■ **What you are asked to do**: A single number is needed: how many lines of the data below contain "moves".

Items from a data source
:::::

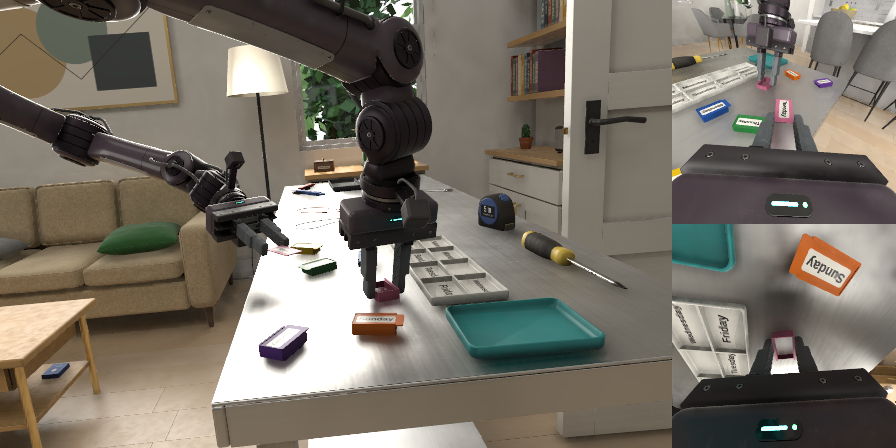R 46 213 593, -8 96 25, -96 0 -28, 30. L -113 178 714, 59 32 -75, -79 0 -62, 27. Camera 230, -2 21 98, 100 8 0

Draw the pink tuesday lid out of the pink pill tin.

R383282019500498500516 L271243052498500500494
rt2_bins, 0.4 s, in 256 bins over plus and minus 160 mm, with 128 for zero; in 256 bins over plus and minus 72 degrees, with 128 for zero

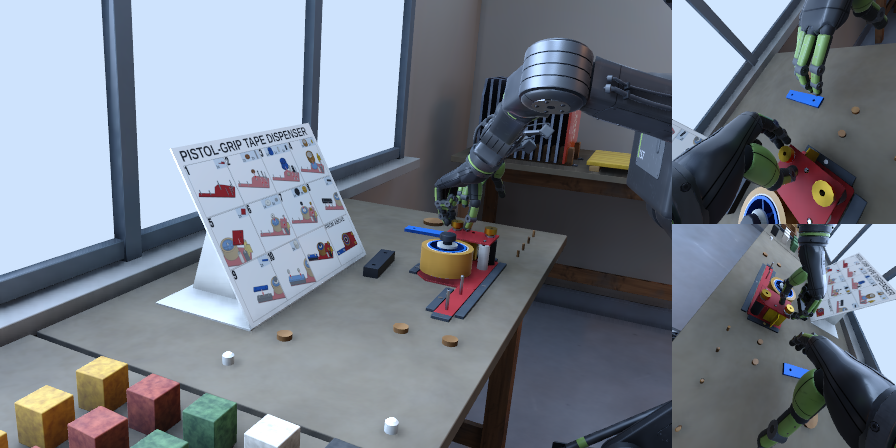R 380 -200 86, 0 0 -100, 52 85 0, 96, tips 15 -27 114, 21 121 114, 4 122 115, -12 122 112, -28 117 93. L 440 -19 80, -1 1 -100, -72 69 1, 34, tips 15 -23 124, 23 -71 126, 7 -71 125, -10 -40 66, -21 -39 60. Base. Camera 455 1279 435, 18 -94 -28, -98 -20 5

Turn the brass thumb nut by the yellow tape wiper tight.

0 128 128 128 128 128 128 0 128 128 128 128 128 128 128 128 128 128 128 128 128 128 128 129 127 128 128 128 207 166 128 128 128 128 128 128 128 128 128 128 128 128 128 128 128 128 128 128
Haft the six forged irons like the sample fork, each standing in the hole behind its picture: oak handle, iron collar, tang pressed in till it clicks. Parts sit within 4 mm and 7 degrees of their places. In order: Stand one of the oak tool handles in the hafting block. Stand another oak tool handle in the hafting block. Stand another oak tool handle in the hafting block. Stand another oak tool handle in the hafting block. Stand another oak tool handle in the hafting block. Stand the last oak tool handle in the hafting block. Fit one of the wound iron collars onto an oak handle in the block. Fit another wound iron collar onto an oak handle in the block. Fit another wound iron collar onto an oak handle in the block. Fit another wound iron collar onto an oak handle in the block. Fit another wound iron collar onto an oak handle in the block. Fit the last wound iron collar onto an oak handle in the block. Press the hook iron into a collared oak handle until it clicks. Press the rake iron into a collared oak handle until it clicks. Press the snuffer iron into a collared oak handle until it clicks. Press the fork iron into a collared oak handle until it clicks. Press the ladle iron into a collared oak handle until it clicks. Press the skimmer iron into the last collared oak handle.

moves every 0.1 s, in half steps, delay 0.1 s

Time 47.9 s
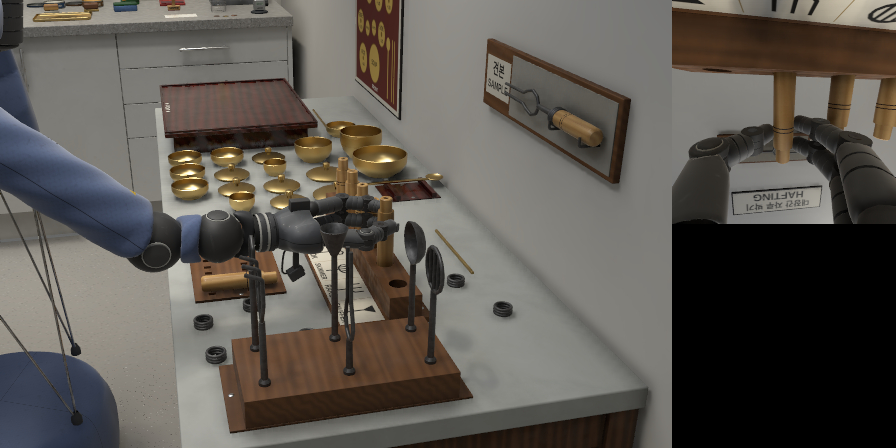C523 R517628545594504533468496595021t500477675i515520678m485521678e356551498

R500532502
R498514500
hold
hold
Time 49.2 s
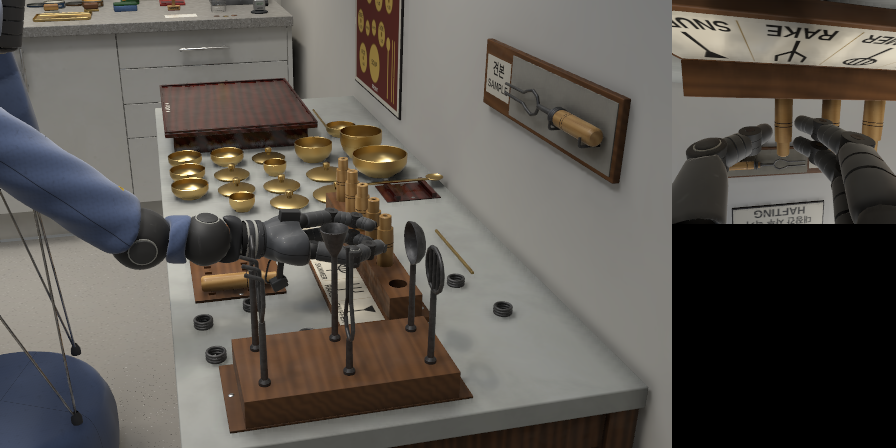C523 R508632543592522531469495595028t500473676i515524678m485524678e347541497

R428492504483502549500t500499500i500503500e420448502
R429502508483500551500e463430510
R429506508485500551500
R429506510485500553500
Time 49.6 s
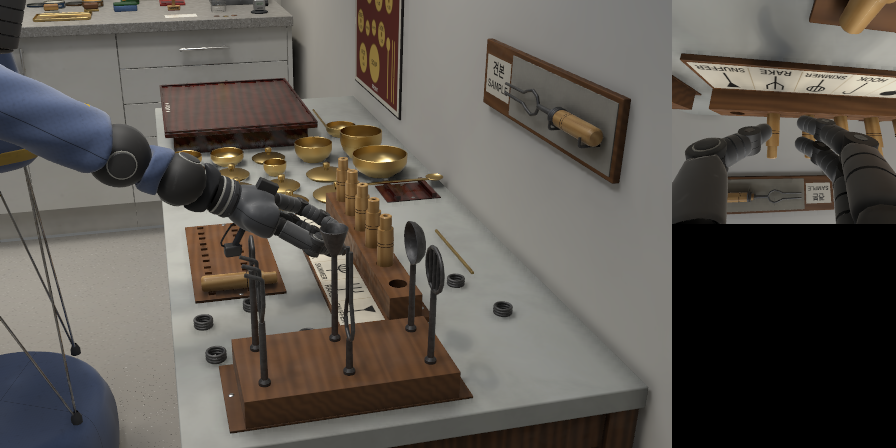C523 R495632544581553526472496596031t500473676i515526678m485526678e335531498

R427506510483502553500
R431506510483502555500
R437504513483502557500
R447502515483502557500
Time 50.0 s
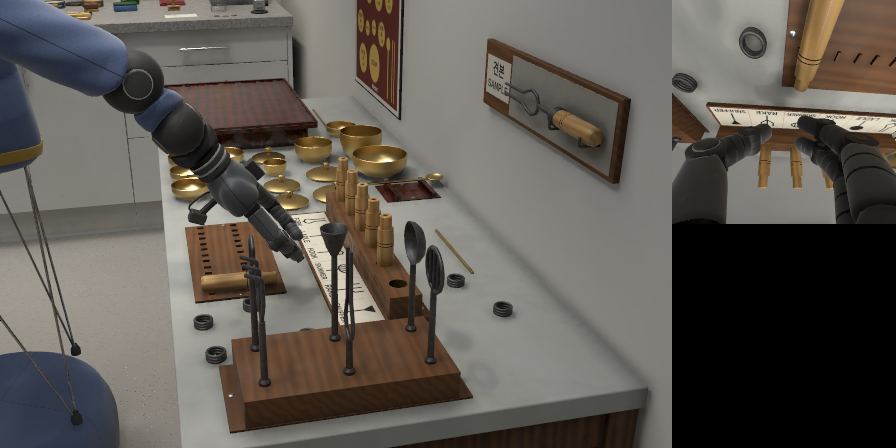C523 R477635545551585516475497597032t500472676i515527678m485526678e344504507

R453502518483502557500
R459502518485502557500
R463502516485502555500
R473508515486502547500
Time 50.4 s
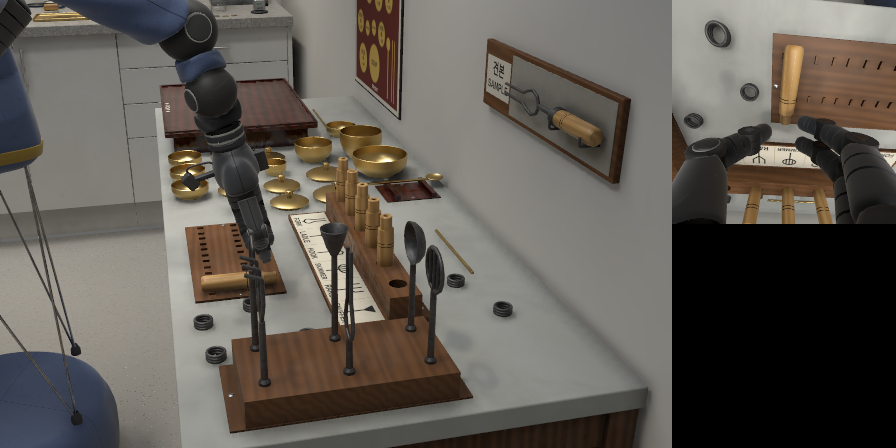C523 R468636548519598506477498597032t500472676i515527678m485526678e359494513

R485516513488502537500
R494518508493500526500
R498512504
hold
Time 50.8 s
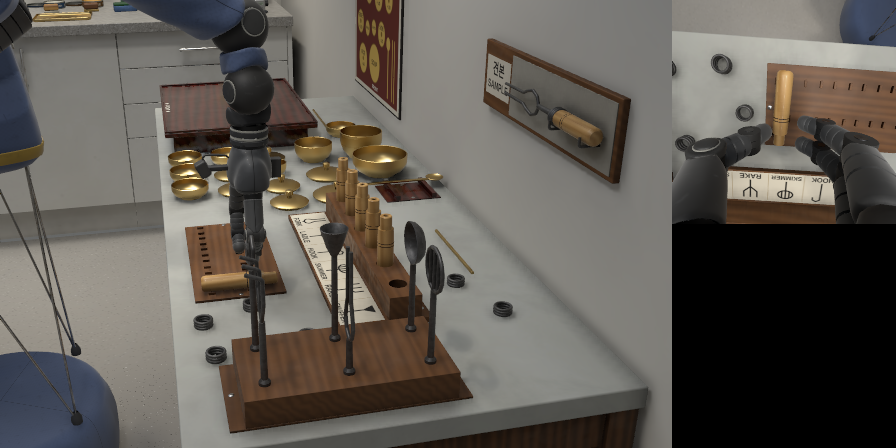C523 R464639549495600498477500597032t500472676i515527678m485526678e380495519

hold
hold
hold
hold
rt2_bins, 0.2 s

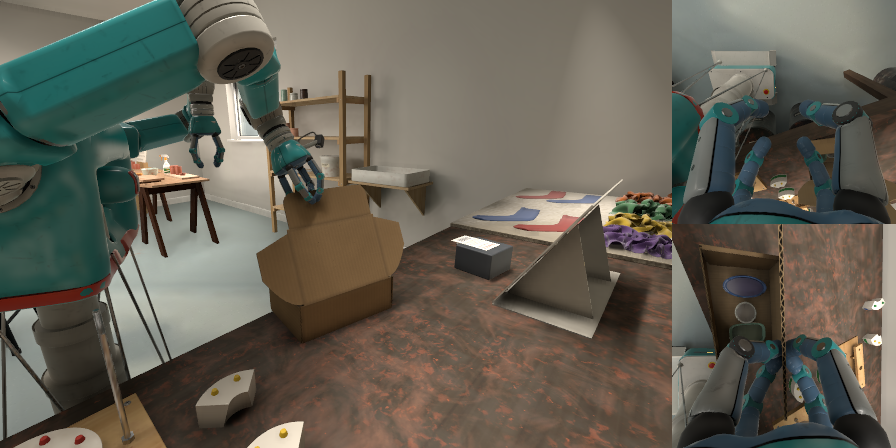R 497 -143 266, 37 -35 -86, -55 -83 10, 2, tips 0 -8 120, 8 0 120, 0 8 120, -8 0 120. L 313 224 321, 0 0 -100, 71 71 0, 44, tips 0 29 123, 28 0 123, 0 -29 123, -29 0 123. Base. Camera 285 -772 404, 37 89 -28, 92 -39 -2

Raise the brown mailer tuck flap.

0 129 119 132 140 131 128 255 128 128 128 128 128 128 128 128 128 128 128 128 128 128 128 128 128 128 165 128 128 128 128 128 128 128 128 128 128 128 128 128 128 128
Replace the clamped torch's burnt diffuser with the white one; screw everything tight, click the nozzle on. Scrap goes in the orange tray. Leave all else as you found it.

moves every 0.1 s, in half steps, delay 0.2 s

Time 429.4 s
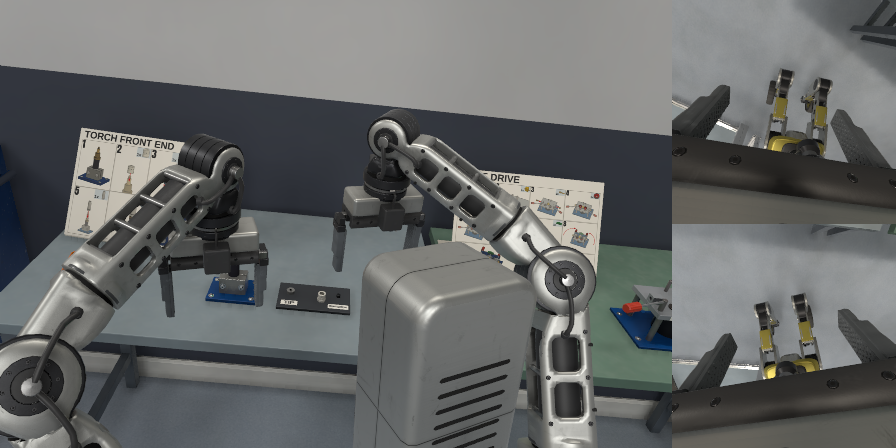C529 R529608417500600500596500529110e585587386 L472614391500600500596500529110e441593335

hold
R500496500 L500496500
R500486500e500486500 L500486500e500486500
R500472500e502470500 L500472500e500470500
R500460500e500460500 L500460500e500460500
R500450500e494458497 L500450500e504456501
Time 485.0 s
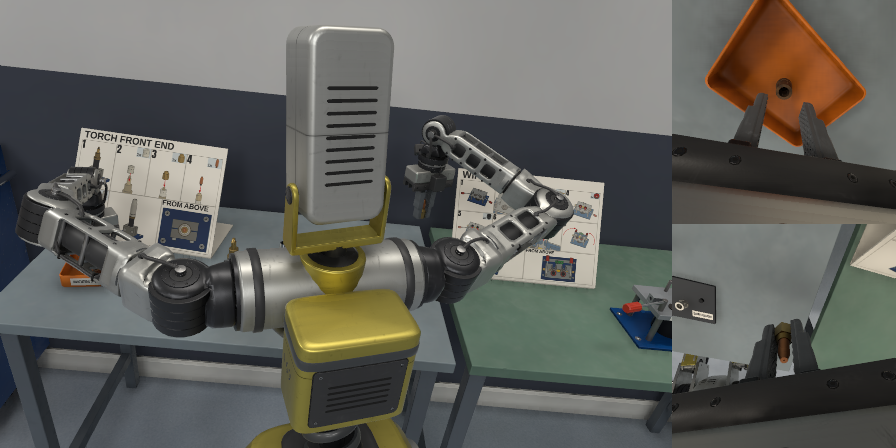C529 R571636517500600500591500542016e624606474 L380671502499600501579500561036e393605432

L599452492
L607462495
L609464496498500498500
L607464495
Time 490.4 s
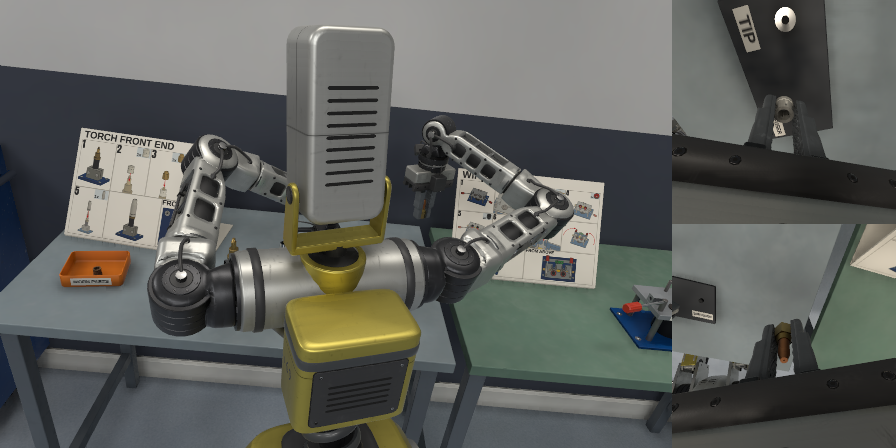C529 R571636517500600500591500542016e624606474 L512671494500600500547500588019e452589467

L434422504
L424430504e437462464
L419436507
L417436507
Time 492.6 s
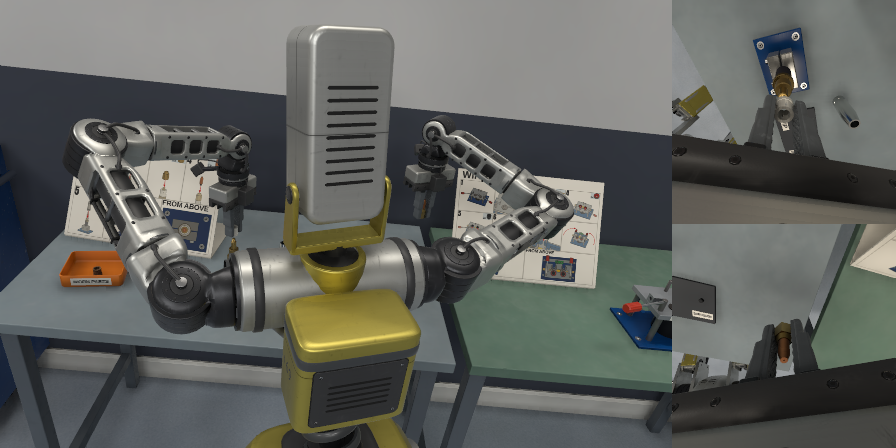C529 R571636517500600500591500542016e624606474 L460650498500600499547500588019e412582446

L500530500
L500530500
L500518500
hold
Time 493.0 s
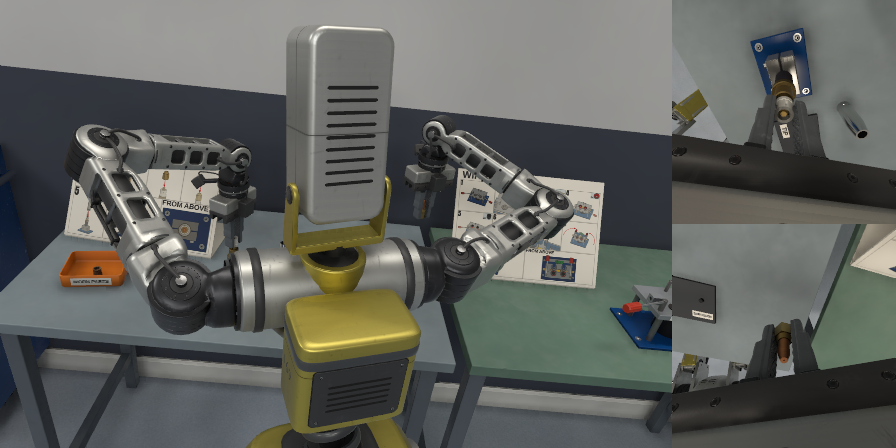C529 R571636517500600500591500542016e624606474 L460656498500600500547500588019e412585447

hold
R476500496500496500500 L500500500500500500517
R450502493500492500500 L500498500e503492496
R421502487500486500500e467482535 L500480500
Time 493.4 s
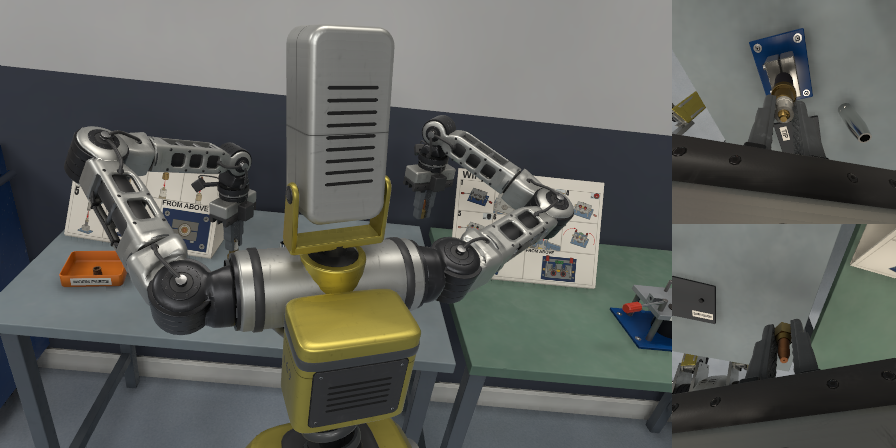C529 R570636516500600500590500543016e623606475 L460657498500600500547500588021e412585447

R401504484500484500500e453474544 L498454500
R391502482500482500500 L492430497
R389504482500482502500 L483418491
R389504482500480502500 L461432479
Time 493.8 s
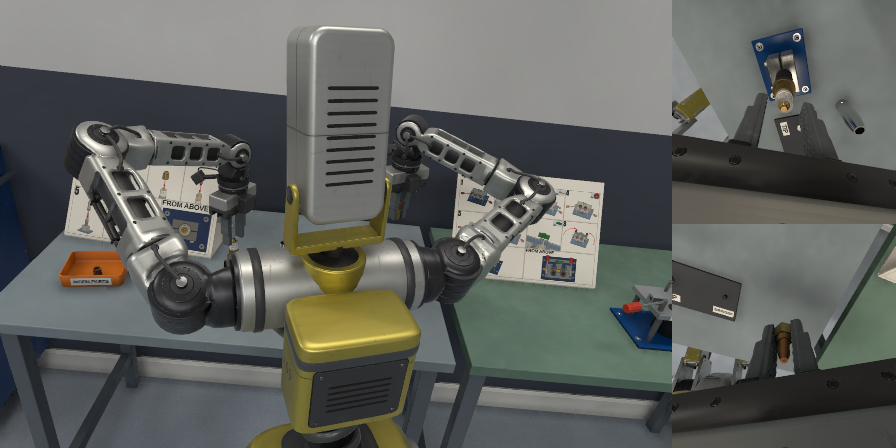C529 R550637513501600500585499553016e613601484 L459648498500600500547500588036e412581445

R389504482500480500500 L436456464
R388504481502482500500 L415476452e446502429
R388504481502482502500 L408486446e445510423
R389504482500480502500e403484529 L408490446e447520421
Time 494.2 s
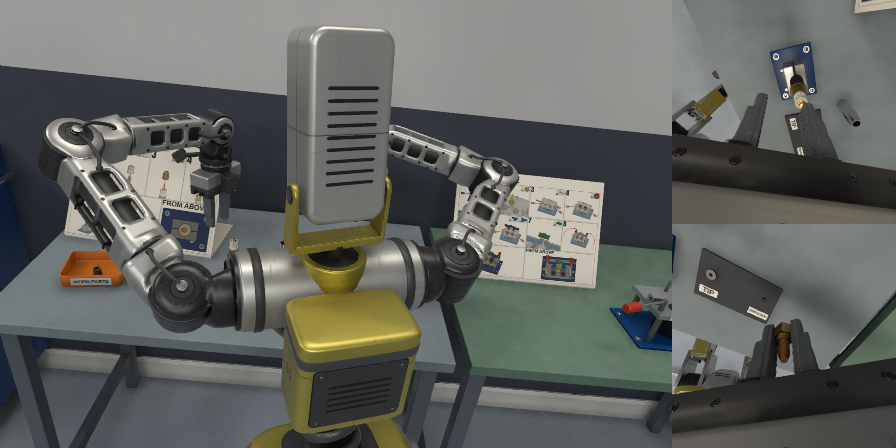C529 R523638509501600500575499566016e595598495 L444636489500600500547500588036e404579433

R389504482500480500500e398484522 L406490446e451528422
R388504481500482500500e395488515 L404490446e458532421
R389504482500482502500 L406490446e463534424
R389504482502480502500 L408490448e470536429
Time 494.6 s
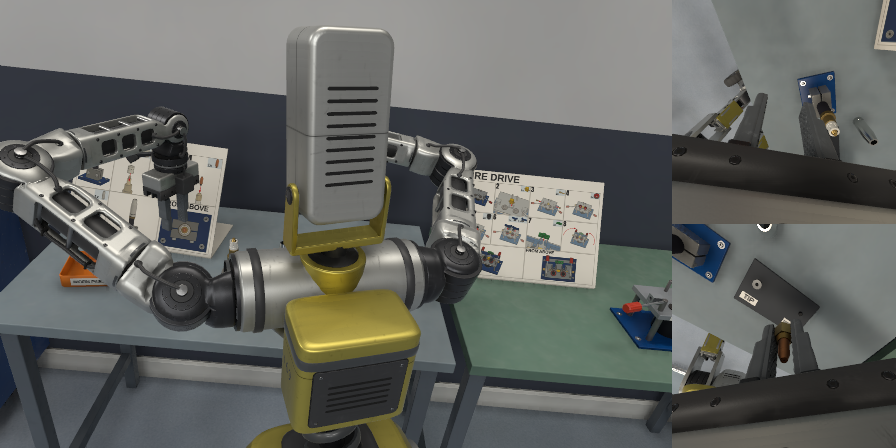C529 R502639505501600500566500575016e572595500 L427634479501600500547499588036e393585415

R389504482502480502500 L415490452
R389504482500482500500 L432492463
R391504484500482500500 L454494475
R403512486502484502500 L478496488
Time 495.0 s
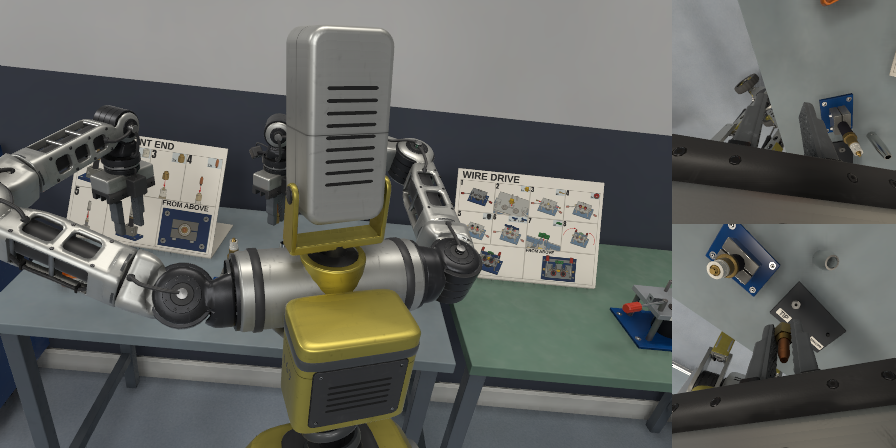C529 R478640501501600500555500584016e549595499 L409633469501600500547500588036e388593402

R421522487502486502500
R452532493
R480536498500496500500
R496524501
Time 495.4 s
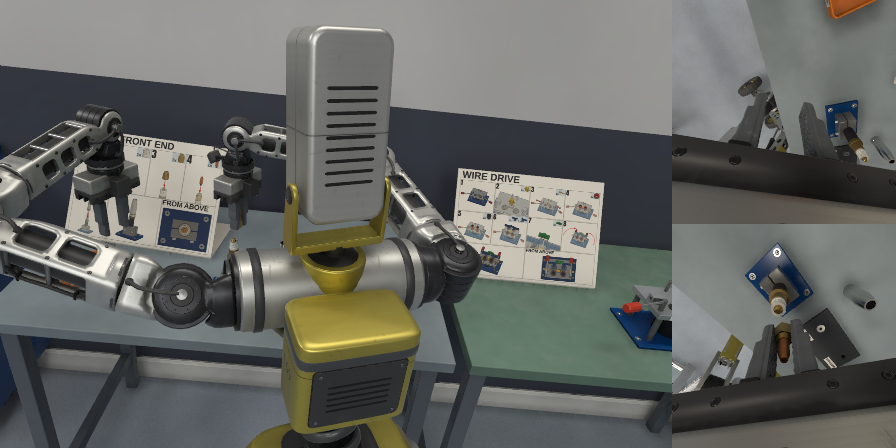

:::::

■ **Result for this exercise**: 2